In the muscle glycogen, the glucose is used right there in the muscles so you can still walk around, type at your computer, chase your kids, etc. between meals.  The liver is the bank account for your brain.  The glycogen in the liver is broken down to send glucose into the blood for the brain to use.  Brain always has priority.  If the brain doesn't get enough, the body must supply.

When glycogen is gone, the body will go to the next source.  Muscle.  There are a lot of Amino Acids - building blocks of proteins - in your muscles, cause that's what muscles are made of- loads and loads of proteins.  Those proteins can then be made back into glucose to send to the brain so it has energy.  This process is called gluconeogenesis  (gluco=glucose, neo= new, genesis= make;  make new glucose).
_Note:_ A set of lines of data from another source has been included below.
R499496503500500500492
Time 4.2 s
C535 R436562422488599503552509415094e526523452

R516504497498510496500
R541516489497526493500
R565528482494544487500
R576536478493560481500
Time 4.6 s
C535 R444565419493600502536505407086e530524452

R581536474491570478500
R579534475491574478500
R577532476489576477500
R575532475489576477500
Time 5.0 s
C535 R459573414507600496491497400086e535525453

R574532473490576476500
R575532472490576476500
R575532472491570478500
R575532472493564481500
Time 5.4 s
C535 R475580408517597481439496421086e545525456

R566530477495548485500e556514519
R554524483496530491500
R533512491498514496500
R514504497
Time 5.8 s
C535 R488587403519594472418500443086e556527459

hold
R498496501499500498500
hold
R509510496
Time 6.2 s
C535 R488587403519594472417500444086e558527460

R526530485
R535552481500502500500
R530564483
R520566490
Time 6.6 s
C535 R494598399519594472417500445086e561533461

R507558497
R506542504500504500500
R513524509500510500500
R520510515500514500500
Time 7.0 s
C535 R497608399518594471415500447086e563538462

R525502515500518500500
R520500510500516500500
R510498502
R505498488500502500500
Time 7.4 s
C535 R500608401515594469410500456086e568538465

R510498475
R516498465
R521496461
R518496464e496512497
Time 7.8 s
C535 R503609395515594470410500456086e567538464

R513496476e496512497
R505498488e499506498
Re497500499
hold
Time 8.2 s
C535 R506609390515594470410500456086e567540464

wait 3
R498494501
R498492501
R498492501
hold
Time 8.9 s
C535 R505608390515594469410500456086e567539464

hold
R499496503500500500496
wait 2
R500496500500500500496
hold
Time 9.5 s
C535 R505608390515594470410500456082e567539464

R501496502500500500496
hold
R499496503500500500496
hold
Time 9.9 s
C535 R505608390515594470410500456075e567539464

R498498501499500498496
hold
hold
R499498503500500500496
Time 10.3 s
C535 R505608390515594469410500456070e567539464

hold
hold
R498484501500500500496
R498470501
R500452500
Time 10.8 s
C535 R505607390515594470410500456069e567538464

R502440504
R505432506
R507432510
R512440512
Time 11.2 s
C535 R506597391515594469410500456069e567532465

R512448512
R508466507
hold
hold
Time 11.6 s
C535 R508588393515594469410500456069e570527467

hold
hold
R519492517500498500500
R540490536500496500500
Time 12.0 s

When you are on a very low-calorie diet or starvation, your body will break down some muscle to feed your brain.  In the absence of readily useable glucose in the diet, the same happens.  This is why people on Atkins/ low carb diets lose a lot of weight quickly at the beginning.  They are starving their brains of glucose, so the muscle gets broken down.  Well, muscle weighs A LOT.  It is much more dense and heavy than fat.  It also takes a lot more water to metabolize muscle, so the majority of those pounds you are dropping on those diets are muscle and water.  Great if all you care about is the number on the scale.  Terrible if you care about your body composition, shape/ size, and actual health.

The other way for glucose to be stored is for PARTS of it to be put into fat. Glucose has 6 Carbons in it, but a bunch of 2-carbon subunits (Acetyl-CoA) can be put together into a long chain: a fatty acid.  Then 3 of these chains can be attached to a glycerol and stuck in adipocytes- fat cells.  A lot of energy can be tucked away this way.  You get loads and loads of energy out of fat.  You are probably familiar with this if you pay attention to nutrition labels.  There are 9 Calories per gram of fat, but only 4 Calories per gram of carbohydrate or protein.  That's equalizing the weight.  Fat takes up a lot more space, so all that extra energy stored in your body also makes your body bigger than the same amount of energy stored in muscles or glycogen.

So, how and when does this fat energy get used?  That's the tricky thing.  Your brain lacks the proper gateways and enzymes to metabolize the subunits from fatty acids (acetyl CoA) directly.  It can only take in glucose or ketone bodies.  The glycerol from the triglyceride can be made into glucose, so those get sent off to the liver to do that.  But the fatty acids are better used by the cells of the body cause they have the right enzymes and gates to allow that to happen.

But since fat is long-term storage, just like a trust fund, the body is not going to break into it at the first sign of trouble.  It waits to see if it can get by with the cash on hand, the checking and savings account.  (Glucose in blood from your meal, then glycogen, then muscle as explained already.)  Then if it's dire enough it will go for those fatty acids IF the body is in need of it.  So, from what I have heard from a Physiology professor about some research (but haven't located the research myself yet so I have no link, sorry), is that the mark for the fat getting mobilized is about 45 minutes of exercise.  After that point you would start to break down the fat for your body to use.  So the recommendation of 30 minutes of exercise most days doesn't even touch that.  If I want to reduce body fat, the best thing is to go on hours-long hikes as much as possible.  (The regular aerobic exercise IS crucial to your health in other ways though, and should still be maintained for your cardiovascular, respiratory, muscle and mental health.  Benefits of regular exercise are nearly endless.)

I mentioned the brain can use ketone bodies.  In severe starvation, the fatty acids can be made into ketone bodies, which can get into the brain and used for energy.  But they are very dangerous because they turn the blood acidic and it is detrimental to your body.  This is the last ditch effort during severe starvation, to keep your brain alive, cause without your brain, the show is over.